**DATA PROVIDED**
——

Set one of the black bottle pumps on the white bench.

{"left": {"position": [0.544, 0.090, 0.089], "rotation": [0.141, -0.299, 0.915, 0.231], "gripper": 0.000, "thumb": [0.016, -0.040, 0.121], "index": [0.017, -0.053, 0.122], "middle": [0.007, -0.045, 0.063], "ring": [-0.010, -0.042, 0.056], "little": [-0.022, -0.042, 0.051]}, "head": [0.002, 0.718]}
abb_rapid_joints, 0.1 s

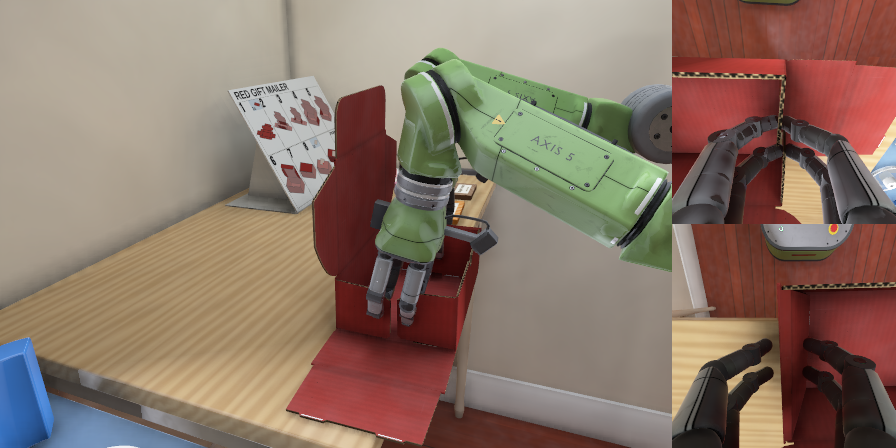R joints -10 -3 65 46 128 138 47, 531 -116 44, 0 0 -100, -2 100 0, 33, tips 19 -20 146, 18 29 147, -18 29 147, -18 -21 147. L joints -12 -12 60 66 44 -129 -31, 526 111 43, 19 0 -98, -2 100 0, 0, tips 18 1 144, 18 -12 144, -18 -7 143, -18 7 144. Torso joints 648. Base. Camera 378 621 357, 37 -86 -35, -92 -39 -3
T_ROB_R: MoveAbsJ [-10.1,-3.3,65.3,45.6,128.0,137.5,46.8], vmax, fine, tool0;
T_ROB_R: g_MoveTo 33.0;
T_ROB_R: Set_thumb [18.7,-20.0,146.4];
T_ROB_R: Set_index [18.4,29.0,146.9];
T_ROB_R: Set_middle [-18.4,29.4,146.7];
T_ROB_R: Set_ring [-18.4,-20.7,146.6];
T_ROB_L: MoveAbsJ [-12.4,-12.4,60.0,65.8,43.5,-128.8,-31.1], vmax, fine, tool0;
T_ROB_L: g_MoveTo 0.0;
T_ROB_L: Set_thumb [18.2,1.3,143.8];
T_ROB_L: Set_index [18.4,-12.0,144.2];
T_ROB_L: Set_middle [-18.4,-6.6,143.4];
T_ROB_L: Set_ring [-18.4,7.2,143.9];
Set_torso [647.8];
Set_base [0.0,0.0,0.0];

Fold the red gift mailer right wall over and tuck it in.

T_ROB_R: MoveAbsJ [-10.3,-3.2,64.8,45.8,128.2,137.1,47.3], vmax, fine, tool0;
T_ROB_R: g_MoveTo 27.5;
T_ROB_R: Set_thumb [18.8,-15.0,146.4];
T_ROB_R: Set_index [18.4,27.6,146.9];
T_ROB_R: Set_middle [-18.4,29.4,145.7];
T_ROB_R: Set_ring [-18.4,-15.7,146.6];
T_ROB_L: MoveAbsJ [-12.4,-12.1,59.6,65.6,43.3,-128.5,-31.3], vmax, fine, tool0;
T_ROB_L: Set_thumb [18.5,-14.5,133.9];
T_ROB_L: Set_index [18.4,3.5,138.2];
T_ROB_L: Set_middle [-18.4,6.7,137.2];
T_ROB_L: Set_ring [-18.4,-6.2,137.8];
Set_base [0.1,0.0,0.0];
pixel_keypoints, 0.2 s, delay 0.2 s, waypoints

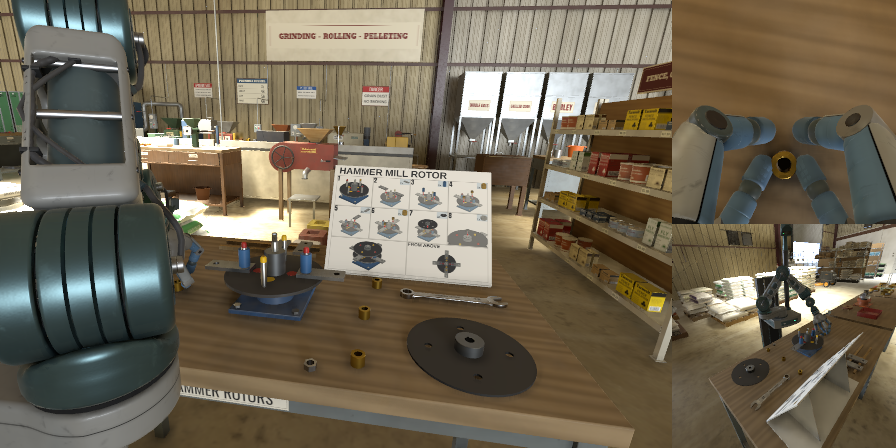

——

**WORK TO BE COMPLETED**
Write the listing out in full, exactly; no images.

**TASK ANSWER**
Set one of the black bottle pumps on the white bench.

{"left": {"position": [0.544, 0.090, 0.089], "rotation": [0.141, -0.299, 0.915, 0.231], "gripper": 0.000, "thumb": [0.016, -0.040, 0.121], "index": [0.017, -0.053, 0.122], "middle": [0.007, -0.045, 0.063], "ring": [-0.010, -0.042, 0.056], "little": [-0.022, -0.042, 0.051]}, "head": [0.002, 0.718]}
abb_rapid_joints, 0.1 s

R joints -10 -3 65 46 128 138 47, 531 -116 44, 0 0 -100, -2 100 0, 33, tips 19 -20 146, 18 29 147, -18 29 147, -18 -21 147. L joints -12 -12 60 66 44 -129 -31, 526 111 43, 19 0 -98, -2 100 0, 0, tips 18 1 144, 18 -12 144, -18 -7 143, -18 7 144. Torso joints 648. Base. Camera 378 621 357, 37 -86 -35, -92 -39 -3
T_ROB_R: MoveAbsJ [-10.1,-3.3,65.3,45.6,128.0,137.5,46.8], vmax, fine, tool0;
T_ROB_R: g_MoveTo 33.0;
T_ROB_R: Set_thumb [18.7,-20.0,146.4];
T_ROB_R: Set_index [18.4,29.0,146.9];
T_ROB_R: Set_middle [-18.4,29.4,146.7];
T_ROB_R: Set_ring [-18.4,-20.7,146.6];
T_ROB_L: MoveAbsJ [-12.4,-12.4,60.0,65.8,43.5,-128.8,-31.1], vmax, fine, tool0;
T_ROB_L: g_MoveTo 0.0;
T_ROB_L: Set_thumb [18.2,1.3,143.8];
T_ROB_L: Set_index [18.4,-12.0,144.2];
T_ROB_L: Set_middle [-18.4,-6.6,143.4];
T_ROB_L: Set_ring [-18.4,7.2,143.9];
Set_torso [647.8];
Set_base [0.0,0.0,0.0];

Fold the red gift mailer right wall over and tuck it in.

T_ROB_R: MoveAbsJ [-10.3,-3.2,64.8,45.8,128.2,137.1,47.3], vmax, fine, tool0;
T_ROB_R: g_MoveTo 27.5;
T_ROB_R: Set_thumb [18.8,-15.0,146.4];
T_ROB_R: Set_index [18.4,27.6,146.9];
T_ROB_R: Set_middle [-18.4,29.4,145.7];
T_ROB_R: Set_ring [-18.4,-15.7,146.6];
T_ROB_L: MoveAbsJ [-12.4,-12.1,59.6,65.6,43.3,-128.5,-31.3], vmax, fine, tool0;
T_ROB_L: Set_thumb [18.5,-14.5,133.9];
T_ROB_L: Set_index [18.4,3.5,138.2];
T_ROB_L: Set_middle [-18.4,6.7,137.2];
T_ROB_L: Set_ring [-18.4,-6.2,137.8];
Set_base [0.1,0.0,0.0];
pixel_keypoints, 0.2 s, delay 0.2 s, waypoints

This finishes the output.